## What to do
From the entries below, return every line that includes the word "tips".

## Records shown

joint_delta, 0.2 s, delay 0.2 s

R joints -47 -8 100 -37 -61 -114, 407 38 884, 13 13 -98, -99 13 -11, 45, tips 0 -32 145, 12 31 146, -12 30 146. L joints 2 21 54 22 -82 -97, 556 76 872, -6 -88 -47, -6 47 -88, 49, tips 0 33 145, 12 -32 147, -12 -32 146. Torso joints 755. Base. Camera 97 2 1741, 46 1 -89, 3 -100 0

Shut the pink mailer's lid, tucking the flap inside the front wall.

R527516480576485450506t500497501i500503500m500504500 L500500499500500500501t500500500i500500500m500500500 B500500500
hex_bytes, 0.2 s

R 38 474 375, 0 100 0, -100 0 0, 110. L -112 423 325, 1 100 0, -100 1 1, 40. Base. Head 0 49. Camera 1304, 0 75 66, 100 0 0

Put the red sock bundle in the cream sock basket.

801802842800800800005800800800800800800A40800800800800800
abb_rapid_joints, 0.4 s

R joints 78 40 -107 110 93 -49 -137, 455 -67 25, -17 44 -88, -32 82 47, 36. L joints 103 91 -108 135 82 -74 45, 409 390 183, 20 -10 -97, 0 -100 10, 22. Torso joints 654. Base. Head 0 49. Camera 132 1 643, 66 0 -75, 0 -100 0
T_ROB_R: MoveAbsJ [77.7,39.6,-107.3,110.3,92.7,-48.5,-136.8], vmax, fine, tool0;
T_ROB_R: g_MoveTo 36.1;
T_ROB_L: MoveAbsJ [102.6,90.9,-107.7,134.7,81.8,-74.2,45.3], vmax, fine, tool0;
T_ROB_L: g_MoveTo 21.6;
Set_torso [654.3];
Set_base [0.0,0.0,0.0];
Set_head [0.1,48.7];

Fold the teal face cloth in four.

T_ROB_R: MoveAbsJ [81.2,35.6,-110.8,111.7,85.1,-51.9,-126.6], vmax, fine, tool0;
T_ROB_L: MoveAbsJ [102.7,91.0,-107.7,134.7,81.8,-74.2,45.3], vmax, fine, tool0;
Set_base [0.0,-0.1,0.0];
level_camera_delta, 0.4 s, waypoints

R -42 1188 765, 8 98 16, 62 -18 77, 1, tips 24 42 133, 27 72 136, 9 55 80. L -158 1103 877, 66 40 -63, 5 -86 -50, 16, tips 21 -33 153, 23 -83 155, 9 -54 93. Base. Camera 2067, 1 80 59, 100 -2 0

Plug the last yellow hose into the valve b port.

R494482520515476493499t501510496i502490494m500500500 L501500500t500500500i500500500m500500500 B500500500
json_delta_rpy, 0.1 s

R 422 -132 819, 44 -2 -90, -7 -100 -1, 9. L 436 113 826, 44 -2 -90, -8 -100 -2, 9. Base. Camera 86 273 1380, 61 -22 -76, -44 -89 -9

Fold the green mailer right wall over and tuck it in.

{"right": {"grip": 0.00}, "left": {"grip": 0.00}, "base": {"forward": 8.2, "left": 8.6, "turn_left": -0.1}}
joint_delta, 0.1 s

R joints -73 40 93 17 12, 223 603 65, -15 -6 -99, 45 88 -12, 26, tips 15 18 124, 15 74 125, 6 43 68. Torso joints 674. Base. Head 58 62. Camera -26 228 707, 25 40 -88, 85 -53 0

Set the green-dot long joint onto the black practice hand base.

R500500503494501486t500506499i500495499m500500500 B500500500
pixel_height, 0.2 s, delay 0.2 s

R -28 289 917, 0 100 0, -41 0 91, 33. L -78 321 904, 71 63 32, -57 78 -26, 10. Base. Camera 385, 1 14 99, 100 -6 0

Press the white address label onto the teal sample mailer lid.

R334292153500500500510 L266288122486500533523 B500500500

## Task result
R joints -47 -8 100 -37 -61 -114, 407 38 884, 13 13 -98, -99 13 -11, 45, tips 0 -32 145, 12 31 146, -12 30 146. L joints 2 21 54 22 -82 -97, 556 76 872, -6 -88 -47, -6 47 -88, 49, tips 0 33 145, 12 -32 147, -12 -32 146. Torso joints 755. Base. Camera 97 2 1741, 46 1 -89, 3 -100 0
R -42 1188 765, 8 98 16, 62 -18 77, 1, tips 24 42 133, 27 72 136, 9 55 80. L -158 1103 877, 66 40 -63, 5 -86 -50, 16, tips 21 -33 153, 23 -83 155, 9 -54 93. Base. Camera 2067, 1 80 59, 100 -2 0
R joints -73 40 93 17 12, 223 603 65, -15 -6 -99, 45 88 -12, 26, tips 15 18 124, 15 74 125, 6 43 68. Torso joints 674. Base. Head 58 62. Camera -26 228 707, 25 40 -88, 85 -53 0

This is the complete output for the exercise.